In this case (and of course you can modify to suit your own needs), the script generates useful debugging information whether executed manually from command line, or via email if run on deployment by Elastic Beanstalk. If the server does generate a 500 error then I know the deployment has failed and the instance self-terminates. Elastic Beanstalk will still recognize the need for an additional server based on your Auto Scaling configuration and any triggers (CPU Usage, etc. – whatever you have defined), and attempt another launch until one succeeds.

You can take this one step further if you are having intermittent server 500 errors after some time (e.g. the instance runs smoothly for 6 days then starts throwing server 500 errors for an unknown reason). To do so, simply run the script on a cron job at a predetermined interval.

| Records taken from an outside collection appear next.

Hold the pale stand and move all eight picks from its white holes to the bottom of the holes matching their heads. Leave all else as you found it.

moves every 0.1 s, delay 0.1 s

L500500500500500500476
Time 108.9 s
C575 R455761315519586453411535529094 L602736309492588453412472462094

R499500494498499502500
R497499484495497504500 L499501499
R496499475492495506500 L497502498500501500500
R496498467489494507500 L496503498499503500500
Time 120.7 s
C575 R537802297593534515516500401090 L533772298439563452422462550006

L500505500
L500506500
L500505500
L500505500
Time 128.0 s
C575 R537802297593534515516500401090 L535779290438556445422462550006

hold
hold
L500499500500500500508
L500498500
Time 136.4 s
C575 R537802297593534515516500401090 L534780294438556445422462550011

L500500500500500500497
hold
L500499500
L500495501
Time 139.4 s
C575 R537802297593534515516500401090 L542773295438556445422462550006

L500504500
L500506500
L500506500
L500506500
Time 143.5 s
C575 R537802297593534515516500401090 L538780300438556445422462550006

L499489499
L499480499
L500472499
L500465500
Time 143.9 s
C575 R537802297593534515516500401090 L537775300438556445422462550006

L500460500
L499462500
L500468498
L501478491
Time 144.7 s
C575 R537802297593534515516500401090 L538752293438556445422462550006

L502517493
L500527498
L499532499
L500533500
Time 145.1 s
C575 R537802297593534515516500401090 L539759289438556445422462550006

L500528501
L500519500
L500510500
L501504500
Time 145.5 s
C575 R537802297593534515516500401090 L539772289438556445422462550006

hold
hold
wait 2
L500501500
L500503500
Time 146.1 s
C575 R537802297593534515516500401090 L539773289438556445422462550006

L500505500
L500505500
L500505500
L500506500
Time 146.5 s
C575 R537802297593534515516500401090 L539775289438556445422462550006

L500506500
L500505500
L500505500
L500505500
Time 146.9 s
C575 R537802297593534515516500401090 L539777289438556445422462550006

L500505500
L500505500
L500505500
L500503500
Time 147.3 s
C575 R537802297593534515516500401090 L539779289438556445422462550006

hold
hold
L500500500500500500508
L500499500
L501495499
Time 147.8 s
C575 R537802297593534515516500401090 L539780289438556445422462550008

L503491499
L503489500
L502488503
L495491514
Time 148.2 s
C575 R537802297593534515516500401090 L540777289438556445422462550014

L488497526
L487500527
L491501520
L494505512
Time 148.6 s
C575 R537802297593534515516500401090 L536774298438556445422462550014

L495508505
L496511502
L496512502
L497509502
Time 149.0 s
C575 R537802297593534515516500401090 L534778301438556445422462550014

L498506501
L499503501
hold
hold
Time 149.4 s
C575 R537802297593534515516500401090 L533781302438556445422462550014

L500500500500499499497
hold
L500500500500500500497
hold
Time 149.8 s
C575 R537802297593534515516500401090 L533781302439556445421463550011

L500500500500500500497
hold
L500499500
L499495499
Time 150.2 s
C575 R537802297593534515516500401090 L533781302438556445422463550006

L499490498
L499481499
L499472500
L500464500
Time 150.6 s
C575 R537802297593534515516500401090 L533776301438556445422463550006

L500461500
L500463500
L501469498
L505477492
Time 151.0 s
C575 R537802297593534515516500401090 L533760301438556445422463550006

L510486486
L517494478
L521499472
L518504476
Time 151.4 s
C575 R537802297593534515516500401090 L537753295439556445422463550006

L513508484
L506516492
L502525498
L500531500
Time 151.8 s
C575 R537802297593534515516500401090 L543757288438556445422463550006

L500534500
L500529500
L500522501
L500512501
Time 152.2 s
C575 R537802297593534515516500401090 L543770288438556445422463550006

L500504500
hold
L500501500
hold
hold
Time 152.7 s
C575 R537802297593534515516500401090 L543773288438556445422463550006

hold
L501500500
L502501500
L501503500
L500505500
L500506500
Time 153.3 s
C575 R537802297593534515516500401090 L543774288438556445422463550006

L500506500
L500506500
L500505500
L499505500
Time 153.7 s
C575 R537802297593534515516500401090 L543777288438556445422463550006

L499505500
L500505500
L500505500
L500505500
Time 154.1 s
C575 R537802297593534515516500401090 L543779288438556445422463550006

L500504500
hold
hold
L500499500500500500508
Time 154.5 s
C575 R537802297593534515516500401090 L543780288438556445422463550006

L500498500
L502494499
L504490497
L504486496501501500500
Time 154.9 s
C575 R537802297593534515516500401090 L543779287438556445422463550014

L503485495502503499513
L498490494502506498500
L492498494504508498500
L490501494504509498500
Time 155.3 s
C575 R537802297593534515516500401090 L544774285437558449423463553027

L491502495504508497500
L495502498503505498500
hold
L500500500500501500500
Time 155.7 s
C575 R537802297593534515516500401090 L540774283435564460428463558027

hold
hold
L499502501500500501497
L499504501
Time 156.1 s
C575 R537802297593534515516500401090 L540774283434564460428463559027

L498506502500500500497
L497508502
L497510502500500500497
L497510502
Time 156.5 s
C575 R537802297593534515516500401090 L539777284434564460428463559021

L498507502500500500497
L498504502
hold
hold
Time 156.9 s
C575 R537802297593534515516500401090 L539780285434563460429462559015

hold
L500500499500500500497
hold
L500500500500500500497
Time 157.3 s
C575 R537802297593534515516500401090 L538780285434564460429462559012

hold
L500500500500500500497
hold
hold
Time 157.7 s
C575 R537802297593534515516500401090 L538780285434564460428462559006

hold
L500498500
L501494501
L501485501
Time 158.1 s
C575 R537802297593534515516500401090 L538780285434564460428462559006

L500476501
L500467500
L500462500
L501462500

This is not a final solution but rather an interim workaround. If you application is prone to such failures then you could end up in a loop of launching instances that self-terminate. Or, if your code is untested and you launch it then it could resolve in an entire environment that self terminates. Use at your discretion but while AWS Support and I continue to troubleshoot the root cause for our mutual client – this has proved to be a valuable interim fix.